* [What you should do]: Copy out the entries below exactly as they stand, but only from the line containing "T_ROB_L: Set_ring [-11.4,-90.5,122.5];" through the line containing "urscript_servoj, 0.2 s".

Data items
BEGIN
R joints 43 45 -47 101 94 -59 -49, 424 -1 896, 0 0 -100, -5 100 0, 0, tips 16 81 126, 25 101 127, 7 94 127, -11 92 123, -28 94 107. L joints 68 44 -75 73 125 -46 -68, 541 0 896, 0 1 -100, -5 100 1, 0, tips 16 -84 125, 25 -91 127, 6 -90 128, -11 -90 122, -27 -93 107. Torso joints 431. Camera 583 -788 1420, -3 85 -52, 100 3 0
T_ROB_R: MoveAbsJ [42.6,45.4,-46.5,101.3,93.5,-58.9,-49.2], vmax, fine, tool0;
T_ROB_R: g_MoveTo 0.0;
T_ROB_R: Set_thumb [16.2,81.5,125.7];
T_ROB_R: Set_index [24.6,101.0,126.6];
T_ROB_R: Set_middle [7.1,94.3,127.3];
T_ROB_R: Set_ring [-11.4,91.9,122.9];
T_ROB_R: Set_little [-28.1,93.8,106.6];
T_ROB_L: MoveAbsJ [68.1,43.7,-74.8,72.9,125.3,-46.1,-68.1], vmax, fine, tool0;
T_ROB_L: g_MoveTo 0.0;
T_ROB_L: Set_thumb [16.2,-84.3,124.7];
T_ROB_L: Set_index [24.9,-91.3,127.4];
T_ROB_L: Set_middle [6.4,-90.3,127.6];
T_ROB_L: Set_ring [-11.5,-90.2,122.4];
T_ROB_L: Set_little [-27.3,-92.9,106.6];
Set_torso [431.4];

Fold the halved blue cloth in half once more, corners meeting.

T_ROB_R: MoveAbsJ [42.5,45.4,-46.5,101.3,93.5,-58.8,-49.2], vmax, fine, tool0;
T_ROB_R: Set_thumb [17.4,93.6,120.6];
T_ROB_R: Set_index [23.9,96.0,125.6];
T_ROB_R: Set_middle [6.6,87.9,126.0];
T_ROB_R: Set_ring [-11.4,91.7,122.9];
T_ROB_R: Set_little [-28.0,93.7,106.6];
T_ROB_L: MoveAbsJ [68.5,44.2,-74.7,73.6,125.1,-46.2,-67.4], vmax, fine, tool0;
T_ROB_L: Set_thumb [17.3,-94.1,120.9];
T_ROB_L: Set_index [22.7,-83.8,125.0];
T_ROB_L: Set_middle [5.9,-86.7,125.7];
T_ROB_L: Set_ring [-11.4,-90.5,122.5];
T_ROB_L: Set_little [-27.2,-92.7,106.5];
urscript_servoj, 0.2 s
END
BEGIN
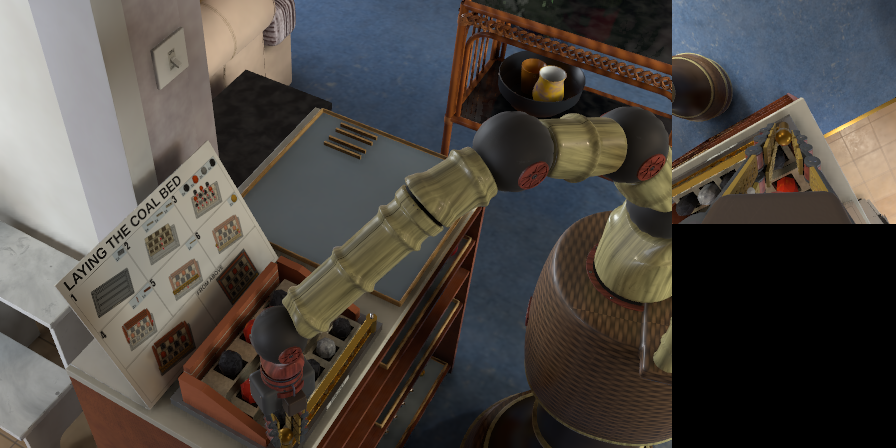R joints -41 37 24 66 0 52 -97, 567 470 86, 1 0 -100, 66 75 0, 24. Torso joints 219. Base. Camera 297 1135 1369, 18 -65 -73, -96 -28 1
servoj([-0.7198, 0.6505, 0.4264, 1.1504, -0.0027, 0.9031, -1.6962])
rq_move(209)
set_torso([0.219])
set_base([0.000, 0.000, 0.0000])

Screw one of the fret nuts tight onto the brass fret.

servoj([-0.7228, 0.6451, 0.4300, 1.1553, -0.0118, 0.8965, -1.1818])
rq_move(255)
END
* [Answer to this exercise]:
T_ROB_L: Set_ring [-11.4,-90.5,122.5];
T_ROB_L: Set_little [-27.2,-92.7,106.5];
urscript_servoj, 0.2 s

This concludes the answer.